En résumé, l’expérience spirituelle rapproche et fait converger dans le fond universel,
alors que les formulations religieuses ou théologiques, naturellement dogmatiques et
divergentes, entraînent la séparation illusoire.
C’est là un point très important pour le dialogue inter-religieux - que je préférerais dire
“ inter-traditions ”, d’ailleurs. Il s’agit de fonder celui-ci sur la convergence fondamentale des
traditions, ce qui permet non seulement de respecter la diversité et les différences de l’autre
mais d’apprécier celles-ci comme une richesse. C’est la base de la vision d’unité dans la diversité.
Dans cette vision, nous considérons que toute tradition, spiritualité ou religion, est authentique
dans la mesure elle développe l’harmonie et la paix fondamentales ; c’est le critère
essentiel. De plus, une voie qui permet de réaliser ces qualités au niveau ultime ou absolu n’est
pas seulement authentique mais aussi complète. Au contraire, une tradition qui générerait
dysharmonie et guerre serait pervertie ou malsaine.
Toutes les traditions authentiques partagent ainsi un dénominateur commun éthique et
spirituel. Celui-ci est précisément constitué par les valeurs essentielles au développement et à la
réalisation de l’harmonie, de la paix et du bonheur. C’est ce qui fait sa valeur et sa pertinence
universelle et permet d’envisager une vision éthique et spirituelle globale.

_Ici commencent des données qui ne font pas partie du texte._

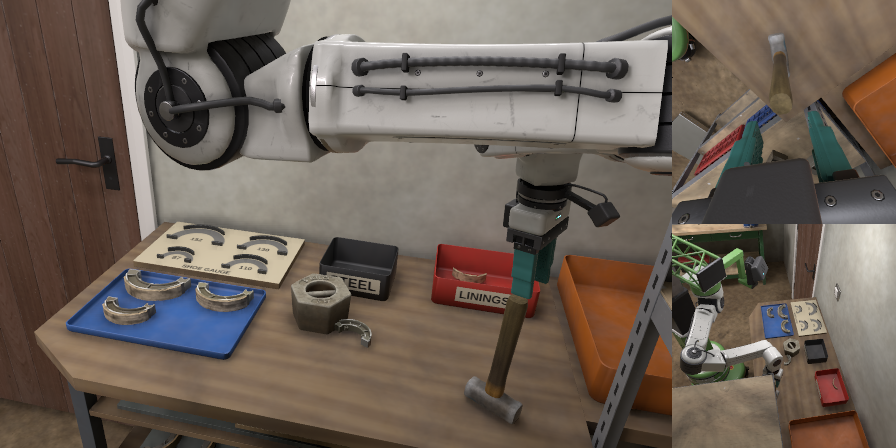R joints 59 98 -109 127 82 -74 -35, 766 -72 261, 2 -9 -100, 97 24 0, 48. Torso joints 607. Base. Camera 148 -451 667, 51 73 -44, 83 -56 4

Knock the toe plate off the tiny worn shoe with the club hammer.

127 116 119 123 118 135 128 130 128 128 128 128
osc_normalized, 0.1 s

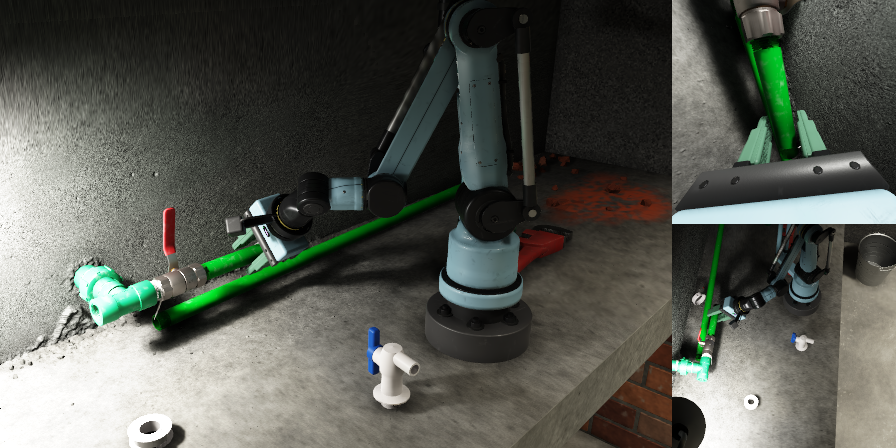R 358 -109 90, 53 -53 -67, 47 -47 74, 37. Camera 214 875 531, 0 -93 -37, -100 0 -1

L’éthique universelle peut s’établir à partir du constat que nous sommes tous égaux dans
notre motivation au bien-être : tout vivant aspire au bonheur et à éviter la souffrance. Dans
cette motivation, autrui est naturellement mon semblable. Ainsi nous pouvons tous nous
rejoindre dans le principe de non-violence qui consiste à éviter de faire subir à autrui la violence
ou la souffrance dont je ne voudrais pas moi-même être victime : “ Ne fais pas à autrui ce que
tu ne voudrais qu’il te fasse ”. Cette règle, nommée Règle d’or de l’éthique, est non seulement
la base commune de toutes les traditions authentiques mais peut aussi être considérée comme
le principe fondamental d’où procèdent les différents préceptes et entraînements éthiques
enseignés par toutes les traditions, agnostiques ou croyantes.

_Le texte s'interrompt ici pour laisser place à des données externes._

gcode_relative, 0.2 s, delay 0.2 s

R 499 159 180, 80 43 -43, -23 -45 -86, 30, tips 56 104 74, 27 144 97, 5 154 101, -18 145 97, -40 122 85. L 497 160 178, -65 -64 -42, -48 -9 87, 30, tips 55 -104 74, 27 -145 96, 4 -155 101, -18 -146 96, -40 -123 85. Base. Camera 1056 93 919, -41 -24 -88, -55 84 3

Remarquez que cette approche a un caratère médical plutôt que juridique. Elle transmet
l’intelligence de la santé et du bien-être plutôt que les raisons de lois et les commandements. Elle
procède de la santé fondamentale de la vie et elle l’enseigne. D’un côté est l’harmonie de la
réalité ou de l’être ; c’est la santé fondamentale analogue à la santé physique pour l’organisme,
et cet état est naturellement bien-être et bonheur. D’un autre côté est la dysharmonie ; c’est la
réalité déformée ou l’être brouillé par les interférences que sont les illusions, un état de
dysfonctionnement analogue à la maladie et qui provoque évidemment mal-être et souffrance.
La thérapie sacrée est la voie de la guérison.